I should have spotted the warning tone in her voice, but I was still laughing. I’d thought the joke was still going.
‘You’re going to the shops in your pyjamas!’ I’d giggled. Already I was imagining telling my friends about it. My mum was the funny one!
‘They are NOT my pyjamas!’
I froze.
‘This is my suit! I am wearing a SUIT!’ she’d shouted. She’d jabbed at her lips, kicked a foot out at me. ‘See? I am wearing lipstick!
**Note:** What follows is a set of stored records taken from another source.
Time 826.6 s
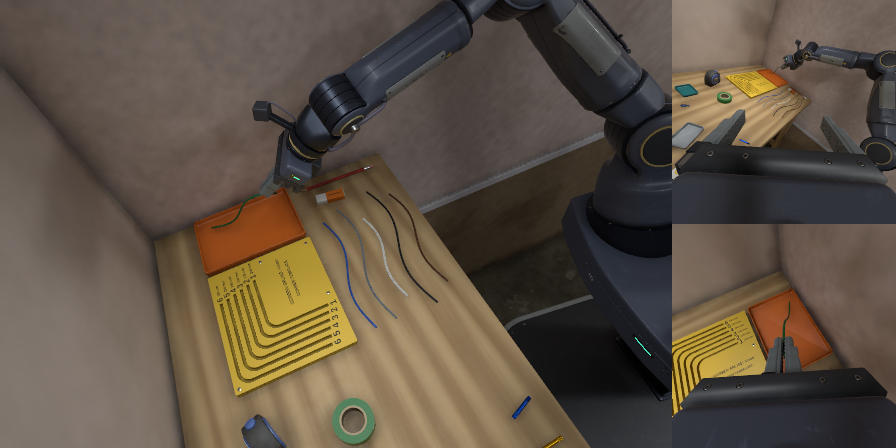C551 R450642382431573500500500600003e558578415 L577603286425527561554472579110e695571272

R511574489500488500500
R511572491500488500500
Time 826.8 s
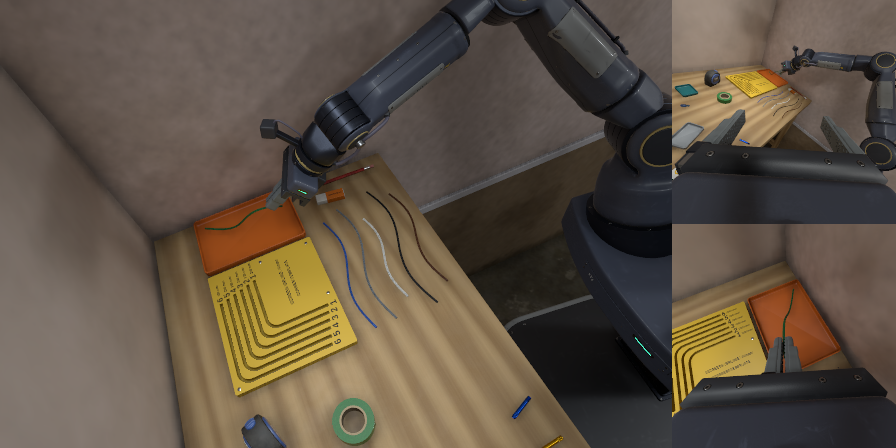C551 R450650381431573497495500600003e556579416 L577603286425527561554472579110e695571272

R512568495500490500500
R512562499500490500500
I am wearing RED SHOES! Don’t you know what a SUIT looks like?’
She’d kicked hard at the stair I was sitting on and left, slamming the front door so hard behind her that the hall had seemed to reverberate for minutes.
I was upstairs when she’d come back with the shopping. I heard her put it away in the kitchen then go into her bedroom. When I went down for lunch she was wearing a dress and her lipstick had gone.
‘What would you like for lunch?’ she’d asked, smiling at me as if nothing was wrong.